26 Kasım 2010 Cuma

harry haller'la tanıştıktan sonra

"İçimde, benden taşan bir insan var ve zaman zaman da dizginlediğim bir kurt ve bunun arkasından gelen binlerce, milyonlarca "ben" yansımaları. Hepsi birbirini takip ediyor, birbirine paralel duran iki aynanın sonsuz yansımaları gibi. Ben ise her sabah birini seçip başlıyorum günüme, günün içinde değiştirme hakkımı olduğunca saklı tutarak."

Son noktayı koyduktan sonra gözlüğünü düzeltip, gaz lambasının parlaklığını arttırıp yeniden okudu yazdıklarını İbrahim Bey. Annesinden gizli mutfaktan şekerleme kaçıran bir çocuğun muzipliğiyle bir kez daha okudu. Beğendi. Kendininmişçesine yazdığı bu cümle aslında az önce son sayfasını çevirdiği kitabın aklında kalan özetiydi. Her zaman yaptığı gibi kendini romanın kahramanıyla birleştirmiş ve onun hayatını kendisininkiymişçesine yaşamıştı. Bu gece o gaz lambasının ışığında o İbrahim Bey değil, Harry Haller'dı ve yazdığı ve yazacağı her şey de onun hafızasıydı.

"Bazen insanlara kendimi anlatabileceğimi düşünüyorum, ancak bunu yapmaya başladığımda kendim bile kendimden sıkılıyorum ve başkalaşıp bir anda susuyorum."

Hala kendinden bir şeyler yazdığını düşünüyordu ama aslında kitabı yeniden yaratıyordu. (Belki de kitabın ilk tercümesini yapıyordu.)

"Bir gün biri karşıma çıksa, bana bir ayna tutsa ve ben de kendimi ve ondaki kendimi görebilsem.
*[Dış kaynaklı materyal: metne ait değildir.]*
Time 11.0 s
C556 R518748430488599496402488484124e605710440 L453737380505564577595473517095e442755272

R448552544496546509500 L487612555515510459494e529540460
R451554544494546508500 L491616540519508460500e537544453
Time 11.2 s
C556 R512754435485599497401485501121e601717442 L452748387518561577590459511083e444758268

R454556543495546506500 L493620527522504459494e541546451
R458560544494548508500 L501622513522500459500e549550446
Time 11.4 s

Ama bugüne kadar konuştuklarımın hiç biri beni muhabbetiyle doyuramadı."

Yine kitaptan aklında kalan kısımları kendi düşünceleriymiş gibi farkında olmadan yazıyordu. Üstelik yazdıkları gerçek bile değildi.

"Ama ne olursa olsun, bütün gündelik ve genel sıkıntılarım bir yana, sanırım uzun bir aradan sonra "ohh" deme fırsatı verdi hayat bana. Bunu değerlendirmem gerek. Bu sefer önüme yenilenmiş bir şekilde konan oyunu aynı hataları tekrarlamadan baştan oynamam gerek."
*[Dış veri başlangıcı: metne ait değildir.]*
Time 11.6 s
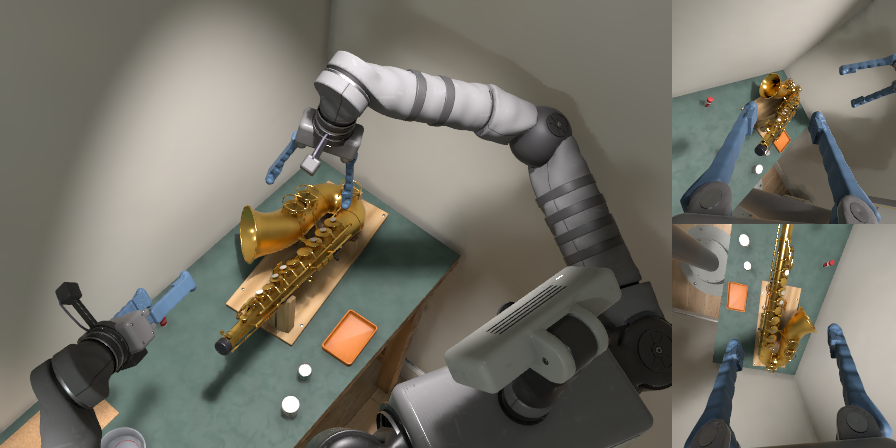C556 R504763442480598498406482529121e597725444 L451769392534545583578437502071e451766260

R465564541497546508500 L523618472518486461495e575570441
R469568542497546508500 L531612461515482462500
İşte sonunda özgün bir paragraf yazabilmişti İbrahim Bey önündeki kağıda. (Son kısmı yine de pek özgün değildi ama ilk cümlelerin beklenmezliği son kısmı görmezden gelmemize yetmişti.) Kağıdı, diğer kağıtların arasına koydu. Gözlüğünü çıkarıp başucuna bıraktı, gaz lambasını söndürdü ve yatağına girdi. Yarın yorucu bir gün olacaktı.